Personnalité, fonction : MORIN Hervé.

FRANCE. UDF, président du groupe parlementaire à l'Assemblée nationale;FRANCE. UDF, député

Circonstances : Journées parlementaires de l'UDF à Saint-Clément-des-Plances (Rhône), les 11 et 12 septembre 2002

ti : Je voudrais vous dire ce que je ressens après 3 ou 4 mois de présidence à la tête du groupe UDF, vous dire un peu comment j'ai vécu cette période et, plus généralement, ce que je ressens sur le fonctionnement actuel de nos institutions. Hier soir, l'un de nos amis me faisait la remarque que nous étions le seul parti politique à avoir dans notre nom le mot démocratie, ce mot magnifique, que les autres partis politiques n'ont pas.

Je voudrais vous dire à quel point il me semble qu'une partie de nos maux, qu'il s'agisse de la crise de confiance à l'égard de la politique, de nos difficultés de réforme, de l'abstention grandissante, provient, à mon sens, d'une démocratie qui fonctionne mal et qui est, peut-être, à bout de souffle.

Le projet de loi de décentralisation que le gouvernement va nous présenter est pour nous une occasion extraordinaire d'engager non pas simplement une décentralisation financière, une décentralisation technique, une décentralisation des compétences, mais ce doit être un vrai moment pour réexaminer l'équilibre des pouvoirs et le fonctionnement des pouvoirs dans notre démocratie.

Pour l'instant, que sait-on du projet du gouvernement ou que suspecte-t-on, puisque les débats vont bientôt commencer, si j'en crois ce qui nous a été dit ?

Nous allons avoir une modification des modes de scrutin, nous allons avoir dans la Constitution la reconnaissance des régions.

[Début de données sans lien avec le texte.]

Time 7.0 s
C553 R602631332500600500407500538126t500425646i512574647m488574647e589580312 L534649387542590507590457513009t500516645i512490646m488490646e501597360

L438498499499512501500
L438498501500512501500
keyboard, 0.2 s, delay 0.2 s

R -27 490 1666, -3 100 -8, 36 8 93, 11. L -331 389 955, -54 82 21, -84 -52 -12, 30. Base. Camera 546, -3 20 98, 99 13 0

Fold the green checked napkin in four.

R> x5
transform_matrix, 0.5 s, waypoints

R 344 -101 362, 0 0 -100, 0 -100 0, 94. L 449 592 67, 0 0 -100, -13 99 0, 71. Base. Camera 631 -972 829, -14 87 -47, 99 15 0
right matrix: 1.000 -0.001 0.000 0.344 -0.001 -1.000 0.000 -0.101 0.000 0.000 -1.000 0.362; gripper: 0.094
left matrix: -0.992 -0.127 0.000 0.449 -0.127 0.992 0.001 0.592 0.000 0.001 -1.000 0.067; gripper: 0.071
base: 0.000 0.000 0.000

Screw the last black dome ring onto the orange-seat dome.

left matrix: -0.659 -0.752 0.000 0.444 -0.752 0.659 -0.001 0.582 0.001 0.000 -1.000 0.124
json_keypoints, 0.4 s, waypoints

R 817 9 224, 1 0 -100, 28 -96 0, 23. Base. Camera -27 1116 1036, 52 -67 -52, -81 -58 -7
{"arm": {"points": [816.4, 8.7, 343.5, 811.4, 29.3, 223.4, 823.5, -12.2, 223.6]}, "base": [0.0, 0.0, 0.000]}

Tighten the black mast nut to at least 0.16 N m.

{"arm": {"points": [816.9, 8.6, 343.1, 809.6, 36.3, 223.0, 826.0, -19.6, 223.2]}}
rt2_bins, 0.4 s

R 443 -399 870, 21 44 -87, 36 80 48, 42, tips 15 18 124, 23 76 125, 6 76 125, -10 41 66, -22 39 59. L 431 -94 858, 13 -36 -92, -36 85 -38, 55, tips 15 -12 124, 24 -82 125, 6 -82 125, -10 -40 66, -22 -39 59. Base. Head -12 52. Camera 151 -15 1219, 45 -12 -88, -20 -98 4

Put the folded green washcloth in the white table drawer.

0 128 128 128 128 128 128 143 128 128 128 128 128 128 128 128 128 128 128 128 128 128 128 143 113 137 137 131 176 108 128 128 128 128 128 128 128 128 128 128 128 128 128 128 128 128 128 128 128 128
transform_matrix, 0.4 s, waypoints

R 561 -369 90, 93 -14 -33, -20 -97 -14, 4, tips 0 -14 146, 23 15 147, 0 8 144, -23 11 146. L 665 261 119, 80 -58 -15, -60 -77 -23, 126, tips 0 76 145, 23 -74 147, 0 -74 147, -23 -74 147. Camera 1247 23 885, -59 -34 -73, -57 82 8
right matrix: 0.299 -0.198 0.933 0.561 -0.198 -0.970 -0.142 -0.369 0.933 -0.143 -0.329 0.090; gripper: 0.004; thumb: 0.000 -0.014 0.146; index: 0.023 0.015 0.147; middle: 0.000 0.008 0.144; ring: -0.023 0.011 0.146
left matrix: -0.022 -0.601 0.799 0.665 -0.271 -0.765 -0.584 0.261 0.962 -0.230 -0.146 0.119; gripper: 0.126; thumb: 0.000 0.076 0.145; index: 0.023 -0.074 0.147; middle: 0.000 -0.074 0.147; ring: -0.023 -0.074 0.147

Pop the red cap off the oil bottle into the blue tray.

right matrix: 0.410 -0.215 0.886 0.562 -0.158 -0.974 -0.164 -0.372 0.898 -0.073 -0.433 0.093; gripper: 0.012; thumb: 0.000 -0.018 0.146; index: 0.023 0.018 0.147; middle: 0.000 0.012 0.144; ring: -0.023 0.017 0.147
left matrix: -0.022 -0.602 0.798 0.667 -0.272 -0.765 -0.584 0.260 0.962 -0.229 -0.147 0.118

Nous allons avoir également la reconnaissance de l'expérimentation - chère à un certain nombre d'entre nous - une expérimentation qui impose de confier aux collectivités locales le pouvoir réglementaire, un pouvoir réglementaire d'adaptation. Sans confier aux collectivités locales le pouvoir d'adaptation, l'expérimentation devient un mot, en partie, vide de sens.

Nous savons qu'il y aura également un certain nombre de transferts de compétences.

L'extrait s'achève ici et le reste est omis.